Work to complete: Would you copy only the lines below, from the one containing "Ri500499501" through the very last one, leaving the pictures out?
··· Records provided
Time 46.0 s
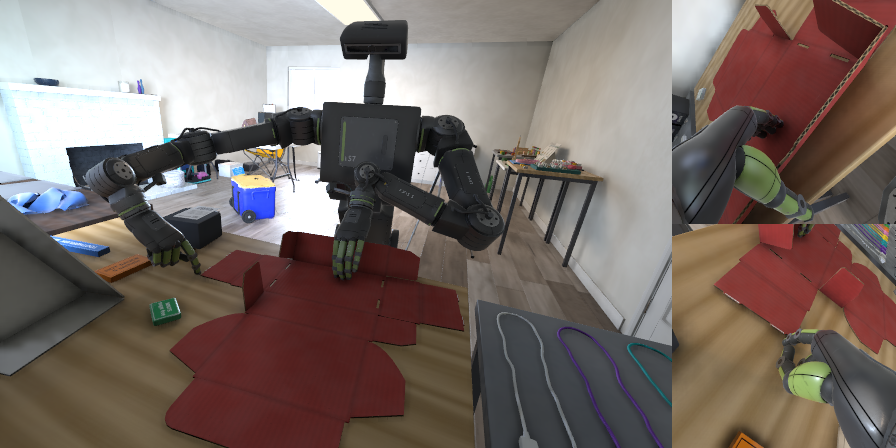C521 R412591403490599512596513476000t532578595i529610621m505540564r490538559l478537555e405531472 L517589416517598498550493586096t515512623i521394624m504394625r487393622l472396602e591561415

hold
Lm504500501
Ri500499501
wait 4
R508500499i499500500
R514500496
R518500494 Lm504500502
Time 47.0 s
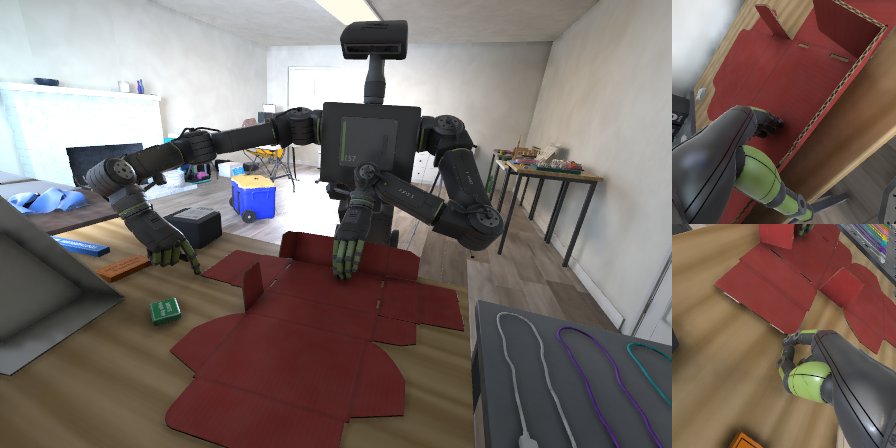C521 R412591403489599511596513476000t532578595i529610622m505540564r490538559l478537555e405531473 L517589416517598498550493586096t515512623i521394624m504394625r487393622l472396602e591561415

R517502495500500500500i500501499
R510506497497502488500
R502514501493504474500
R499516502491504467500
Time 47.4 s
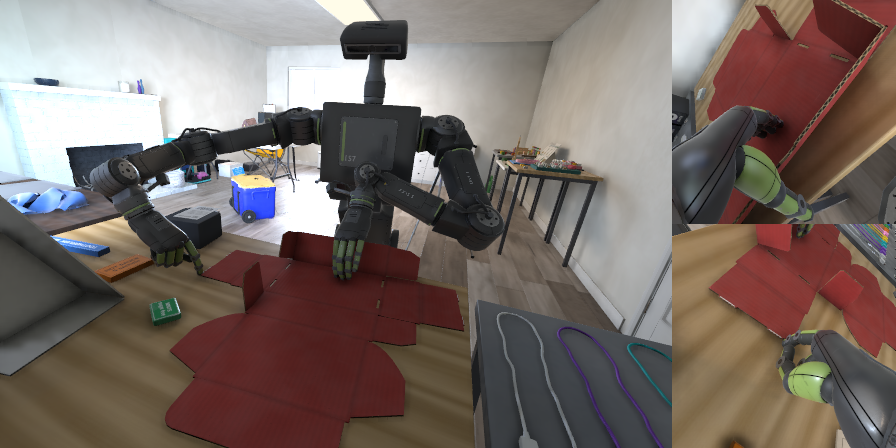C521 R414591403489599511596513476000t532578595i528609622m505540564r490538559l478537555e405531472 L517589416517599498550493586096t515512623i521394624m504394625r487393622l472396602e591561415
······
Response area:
Ri500499501
wait 4
R508500499i499500500
R514500496
R518500494 Lm504500502
Time 47.0 s
C521 R412591403489599511596513476000t532578595i529610622m505540564r490538559l478537555e405531473 L517589416517598498550493586096t515512623i521394624m504394625r487393622l472396602e591561415

R517502495500500500500i500501499
R510506497497502488500
R502514501493504474500
R499516502491504467500
Time 47.4 s
C521 R414591403489599511596513476000t532578595i528609622m505540564r490538559l478537555e405531472 L517589416517599498550493586096t515512623i521394624m504394625r487393622l472396602e591561415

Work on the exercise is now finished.